Coupa (COUP) was whacked yesterday along with a lot of other software stocks but there’s no change in the story at this point. Same goes for Blackline (BL), which will be revealing Q3 results on November 6. Coupa is flat from September 18, and Blackline is down 6%. Then there’s Paylocity (PCTY), which is up 3% since I featured it but still 13% off its highs. Shares have been relatively more stable than other software names, likely because payroll and human capital management solutions are in such steady demand almost regardless of what’s going on in the economy. Paylocity will report on October 30.

Turning to the stocks from my Canadian Special Report, Descartes (DSGX) is 3% from all time highs and 3% above where it was when I covered it. Management has released a few product enhancements but there’s no major news. Shares are still riding the strength of the earnings beat back in early September.

GoEasy (GSY.TO) is also doing well, just 5% off its highs. Management recently announced a digital lending pilot program with Mogo (MOGO), a micro-cap fintech company based in Vancouver, to provide loans of up to $15,000 for five years.
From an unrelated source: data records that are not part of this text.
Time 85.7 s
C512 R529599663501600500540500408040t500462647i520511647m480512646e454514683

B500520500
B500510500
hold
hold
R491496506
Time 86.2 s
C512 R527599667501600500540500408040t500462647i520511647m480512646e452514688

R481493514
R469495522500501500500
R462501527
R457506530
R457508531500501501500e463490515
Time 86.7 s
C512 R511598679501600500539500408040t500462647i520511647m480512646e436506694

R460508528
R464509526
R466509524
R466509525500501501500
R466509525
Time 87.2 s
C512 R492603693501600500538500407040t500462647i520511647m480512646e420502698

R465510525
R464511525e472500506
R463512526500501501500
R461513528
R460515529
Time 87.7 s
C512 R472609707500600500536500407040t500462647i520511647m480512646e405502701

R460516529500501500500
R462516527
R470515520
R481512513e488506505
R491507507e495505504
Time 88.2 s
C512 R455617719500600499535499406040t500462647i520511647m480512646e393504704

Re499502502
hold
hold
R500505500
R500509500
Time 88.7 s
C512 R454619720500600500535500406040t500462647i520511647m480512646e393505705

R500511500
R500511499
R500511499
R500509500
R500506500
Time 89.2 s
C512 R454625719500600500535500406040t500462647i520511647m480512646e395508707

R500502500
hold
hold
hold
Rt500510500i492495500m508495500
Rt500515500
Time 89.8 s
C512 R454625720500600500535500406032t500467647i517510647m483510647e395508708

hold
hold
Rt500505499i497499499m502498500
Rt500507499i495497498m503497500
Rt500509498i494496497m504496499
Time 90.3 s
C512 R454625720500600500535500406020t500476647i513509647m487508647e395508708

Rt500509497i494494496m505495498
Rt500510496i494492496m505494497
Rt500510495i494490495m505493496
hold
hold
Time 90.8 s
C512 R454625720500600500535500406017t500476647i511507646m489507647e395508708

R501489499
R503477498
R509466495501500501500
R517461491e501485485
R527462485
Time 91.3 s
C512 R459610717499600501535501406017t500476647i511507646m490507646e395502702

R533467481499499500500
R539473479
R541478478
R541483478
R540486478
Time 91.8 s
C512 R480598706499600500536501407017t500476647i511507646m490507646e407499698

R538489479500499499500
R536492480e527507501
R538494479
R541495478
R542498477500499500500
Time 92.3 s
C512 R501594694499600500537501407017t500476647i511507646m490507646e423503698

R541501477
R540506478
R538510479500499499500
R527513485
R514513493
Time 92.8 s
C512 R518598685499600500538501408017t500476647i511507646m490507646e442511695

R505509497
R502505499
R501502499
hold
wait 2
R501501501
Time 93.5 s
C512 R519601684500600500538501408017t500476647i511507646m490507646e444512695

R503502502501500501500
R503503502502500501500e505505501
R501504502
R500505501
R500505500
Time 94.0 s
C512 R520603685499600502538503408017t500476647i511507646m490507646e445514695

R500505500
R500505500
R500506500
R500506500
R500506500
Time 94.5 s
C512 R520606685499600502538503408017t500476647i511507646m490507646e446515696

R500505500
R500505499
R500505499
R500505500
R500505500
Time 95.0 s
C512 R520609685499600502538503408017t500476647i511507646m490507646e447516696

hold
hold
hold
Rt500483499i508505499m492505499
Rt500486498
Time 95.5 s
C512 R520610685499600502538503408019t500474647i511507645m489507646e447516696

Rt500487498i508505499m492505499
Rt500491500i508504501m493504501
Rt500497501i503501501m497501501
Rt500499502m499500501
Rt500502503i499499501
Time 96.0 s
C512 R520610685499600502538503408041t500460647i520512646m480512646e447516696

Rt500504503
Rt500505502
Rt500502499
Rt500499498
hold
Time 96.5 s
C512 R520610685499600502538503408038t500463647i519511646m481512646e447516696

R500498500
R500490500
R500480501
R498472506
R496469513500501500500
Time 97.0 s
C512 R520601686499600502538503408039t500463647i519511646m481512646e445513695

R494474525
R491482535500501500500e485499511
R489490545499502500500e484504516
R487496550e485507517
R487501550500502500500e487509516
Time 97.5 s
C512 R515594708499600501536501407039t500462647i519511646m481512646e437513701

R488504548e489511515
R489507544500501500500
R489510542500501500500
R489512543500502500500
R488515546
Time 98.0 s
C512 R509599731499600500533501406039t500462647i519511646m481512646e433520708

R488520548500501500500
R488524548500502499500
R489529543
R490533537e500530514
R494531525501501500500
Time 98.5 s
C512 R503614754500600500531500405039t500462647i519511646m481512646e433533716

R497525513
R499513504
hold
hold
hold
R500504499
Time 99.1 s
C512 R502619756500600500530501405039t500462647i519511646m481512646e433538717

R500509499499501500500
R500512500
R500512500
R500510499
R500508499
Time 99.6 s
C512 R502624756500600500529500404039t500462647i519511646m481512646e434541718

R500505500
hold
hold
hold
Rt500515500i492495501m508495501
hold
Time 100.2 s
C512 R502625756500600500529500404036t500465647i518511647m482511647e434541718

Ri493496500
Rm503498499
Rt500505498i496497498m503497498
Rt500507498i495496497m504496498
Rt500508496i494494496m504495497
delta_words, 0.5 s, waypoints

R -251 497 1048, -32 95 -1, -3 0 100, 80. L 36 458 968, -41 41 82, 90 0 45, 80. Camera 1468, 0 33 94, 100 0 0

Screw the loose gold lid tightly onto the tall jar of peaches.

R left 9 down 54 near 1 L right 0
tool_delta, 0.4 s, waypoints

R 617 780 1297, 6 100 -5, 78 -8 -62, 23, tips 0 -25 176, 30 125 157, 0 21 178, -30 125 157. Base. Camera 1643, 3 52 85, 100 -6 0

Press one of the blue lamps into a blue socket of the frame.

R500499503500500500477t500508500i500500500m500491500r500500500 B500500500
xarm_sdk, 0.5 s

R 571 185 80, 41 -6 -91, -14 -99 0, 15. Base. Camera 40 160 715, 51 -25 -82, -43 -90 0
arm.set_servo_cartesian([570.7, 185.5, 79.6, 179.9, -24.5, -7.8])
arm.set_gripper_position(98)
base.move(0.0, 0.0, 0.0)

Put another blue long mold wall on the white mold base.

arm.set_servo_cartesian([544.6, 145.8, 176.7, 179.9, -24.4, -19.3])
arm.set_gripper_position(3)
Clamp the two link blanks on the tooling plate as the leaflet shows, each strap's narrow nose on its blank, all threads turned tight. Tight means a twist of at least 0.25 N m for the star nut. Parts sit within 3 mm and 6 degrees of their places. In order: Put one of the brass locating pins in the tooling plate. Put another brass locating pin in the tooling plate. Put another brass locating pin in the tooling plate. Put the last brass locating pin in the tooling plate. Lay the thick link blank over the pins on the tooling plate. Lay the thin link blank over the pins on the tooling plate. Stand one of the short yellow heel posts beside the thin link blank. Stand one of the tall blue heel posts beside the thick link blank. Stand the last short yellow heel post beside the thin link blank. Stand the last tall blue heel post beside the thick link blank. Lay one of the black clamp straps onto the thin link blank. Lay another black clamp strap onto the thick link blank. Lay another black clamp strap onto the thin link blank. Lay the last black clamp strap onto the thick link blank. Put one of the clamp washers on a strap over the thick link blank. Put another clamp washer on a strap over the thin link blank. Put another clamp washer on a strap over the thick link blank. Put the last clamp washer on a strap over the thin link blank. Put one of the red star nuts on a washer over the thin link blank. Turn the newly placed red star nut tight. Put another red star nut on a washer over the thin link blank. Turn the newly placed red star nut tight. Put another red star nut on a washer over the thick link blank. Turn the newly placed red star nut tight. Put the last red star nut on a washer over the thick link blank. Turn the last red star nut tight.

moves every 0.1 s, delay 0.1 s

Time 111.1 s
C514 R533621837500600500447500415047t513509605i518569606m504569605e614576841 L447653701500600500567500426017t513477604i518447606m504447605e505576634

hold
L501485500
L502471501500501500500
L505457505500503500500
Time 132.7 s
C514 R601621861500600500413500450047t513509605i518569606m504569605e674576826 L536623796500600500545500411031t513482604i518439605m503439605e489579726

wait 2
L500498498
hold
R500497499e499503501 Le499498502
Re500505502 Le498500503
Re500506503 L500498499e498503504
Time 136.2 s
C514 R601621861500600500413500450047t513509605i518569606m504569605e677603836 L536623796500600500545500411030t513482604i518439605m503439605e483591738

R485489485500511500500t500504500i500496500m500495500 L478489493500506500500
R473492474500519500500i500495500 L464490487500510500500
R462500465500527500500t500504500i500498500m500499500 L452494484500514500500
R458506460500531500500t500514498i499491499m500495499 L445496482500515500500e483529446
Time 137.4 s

Finally, Eco Atlantic Oil & Gas (EOG.V) is down around 8% from where I covered it on no new news. The oil explorer has had some success offshore Ghana and now investors are just waiting to hear more specifics about the path forward. This is a speculative stock that’s going to move purely based on drilling results, financing needs and/or deals and speculation about how future drilling results will come in. It’s exciting, but not for the faint of heart.

The punchline with all these stocks is that they’re moving around a little but no major jumps or drops, and no earnings results have come out since I’ve covered them. Therefore, they can all still be bought. As mentioned above, be sure to average in, and to mind a stop loss strategy. And remember that I’ll cover these stocks as I can in the future. But as our position count grows with each new Issue of Cabot Early Opportunities I’ll have less and less time to devote to all of them.